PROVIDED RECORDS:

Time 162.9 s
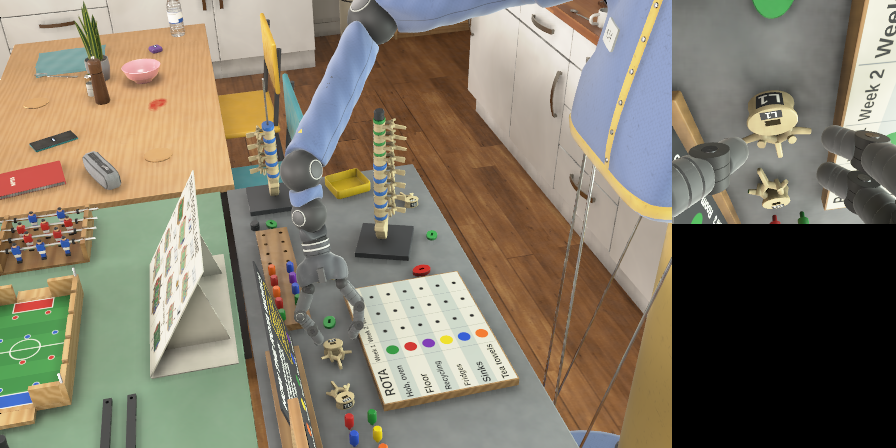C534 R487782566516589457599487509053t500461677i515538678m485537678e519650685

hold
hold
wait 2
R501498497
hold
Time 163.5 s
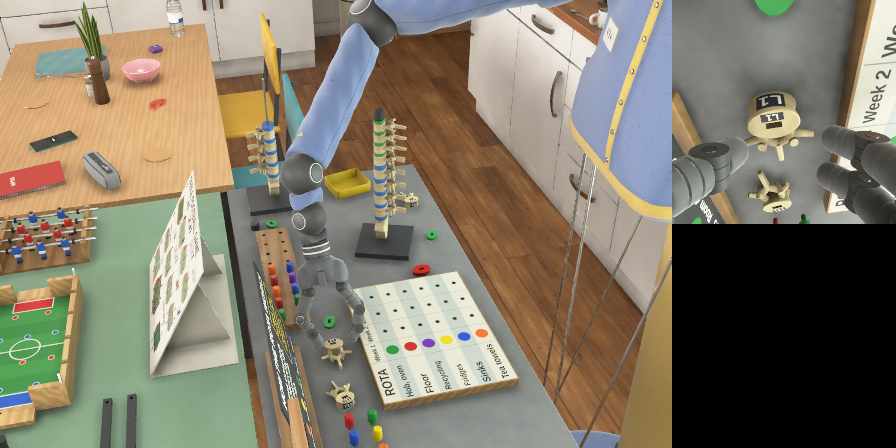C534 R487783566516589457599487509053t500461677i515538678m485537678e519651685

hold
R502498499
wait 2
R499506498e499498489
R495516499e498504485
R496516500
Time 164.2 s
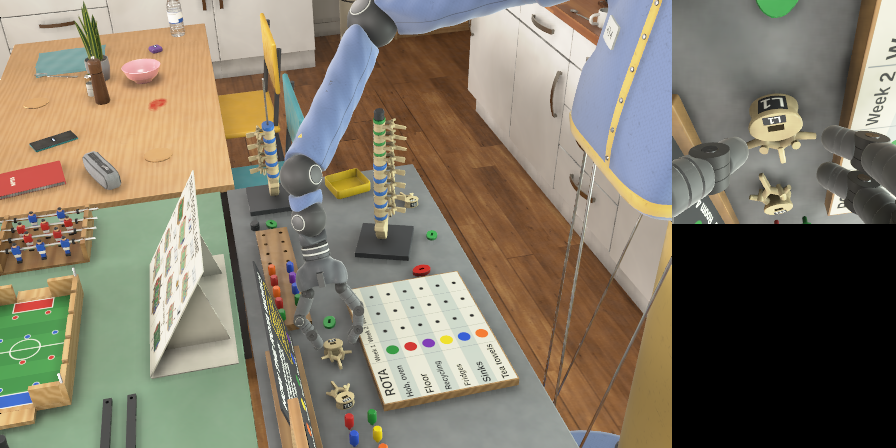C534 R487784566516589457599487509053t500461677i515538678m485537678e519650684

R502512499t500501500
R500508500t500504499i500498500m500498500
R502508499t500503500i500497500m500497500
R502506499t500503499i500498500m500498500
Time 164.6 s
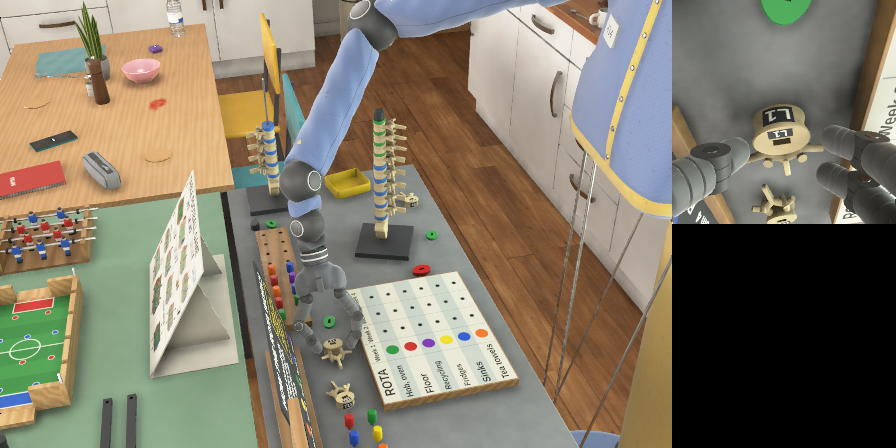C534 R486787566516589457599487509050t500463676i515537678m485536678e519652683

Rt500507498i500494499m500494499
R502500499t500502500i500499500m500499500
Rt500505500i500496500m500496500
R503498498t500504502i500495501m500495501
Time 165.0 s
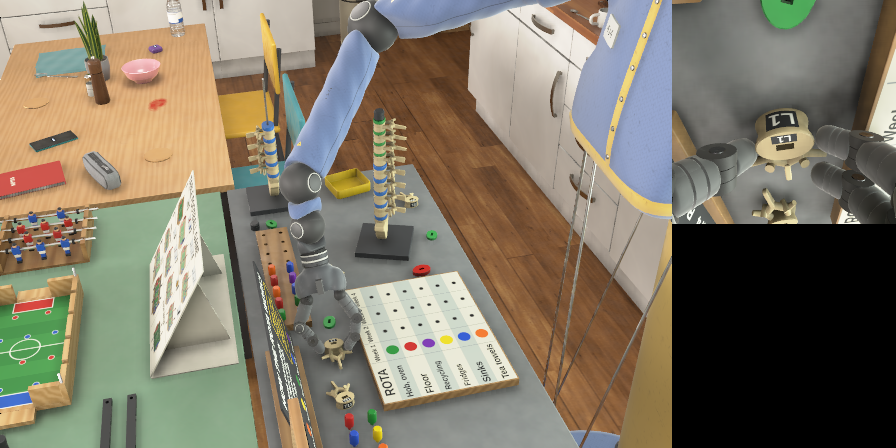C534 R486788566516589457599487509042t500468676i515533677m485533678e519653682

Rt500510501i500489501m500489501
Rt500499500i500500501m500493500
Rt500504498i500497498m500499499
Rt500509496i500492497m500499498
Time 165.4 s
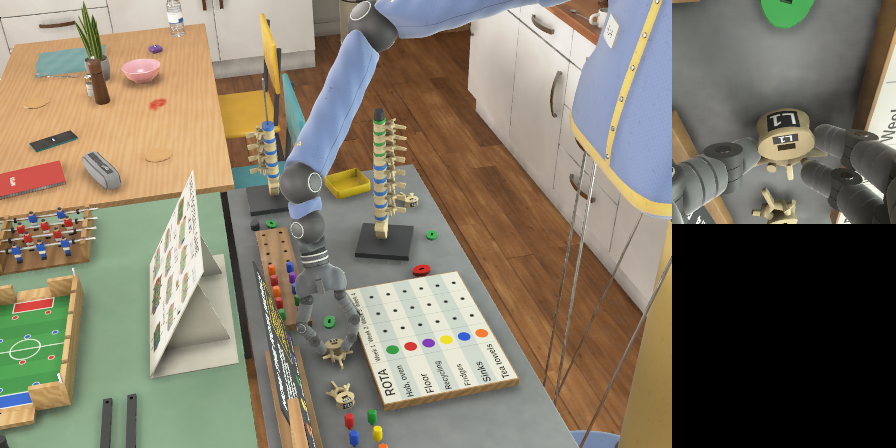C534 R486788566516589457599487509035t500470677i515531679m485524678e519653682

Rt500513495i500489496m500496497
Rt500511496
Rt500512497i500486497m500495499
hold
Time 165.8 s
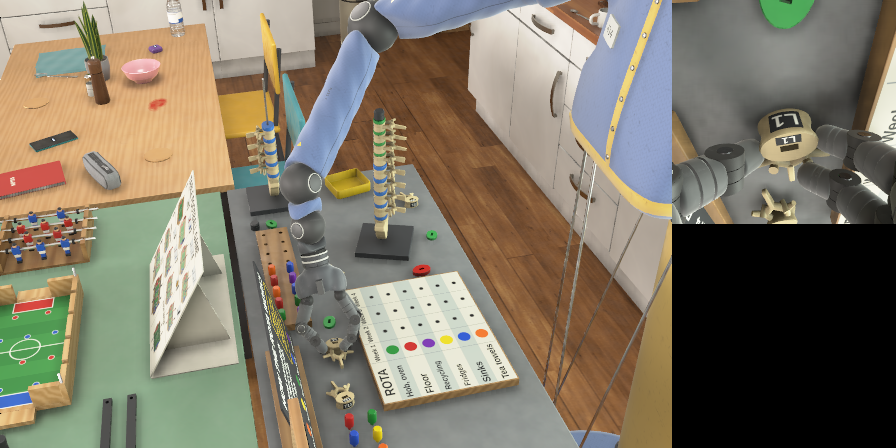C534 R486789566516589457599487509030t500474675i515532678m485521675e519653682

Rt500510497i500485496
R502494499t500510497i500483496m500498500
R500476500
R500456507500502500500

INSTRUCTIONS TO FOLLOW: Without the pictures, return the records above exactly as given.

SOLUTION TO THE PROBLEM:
Time 162.9 s
C534 R487782566516589457599487509053t500461677i515538678m485537678e519650685

hold
hold
wait 2
R501498497
hold
Time 163.5 s
C534 R487783566516589457599487509053t500461677i515538678m485537678e519651685

hold
R502498499
wait 2
R499506498e499498489
R495516499e498504485
R496516500
Time 164.2 s
C534 R487784566516589457599487509053t500461677i515538678m485537678e519650684

R502512499t500501500
R500508500t500504499i500498500m500498500
R502508499t500503500i500497500m500497500
R502506499t500503499i500498500m500498500
Time 164.6 s
C534 R486787566516589457599487509050t500463676i515537678m485536678e519652683

Rt500507498i500494499m500494499
R502500499t500502500i500499500m500499500
Rt500505500i500496500m500496500
R503498498t500504502i500495501m500495501
Time 165.0 s
C534 R486788566516589457599487509042t500468676i515533677m485533678e519653682

Rt500510501i500489501m500489501
Rt500499500i500500501m500493500
Rt500504498i500497498m500499499
Rt500509496i500492497m500499498
Time 165.4 s
C534 R486788566516589457599487509035t500470677i515531679m485524678e519653682

Rt500513495i500489496m500496497
Rt500511496
Rt500512497i500486497m500495499
hold
Time 165.8 s
C534 R486789566516589457599487509030t500474675i515532678m485521675e519653682

Rt500510497i500485496
R502494499t500510497i500483496m500498500
R500476500
R500456507500502500500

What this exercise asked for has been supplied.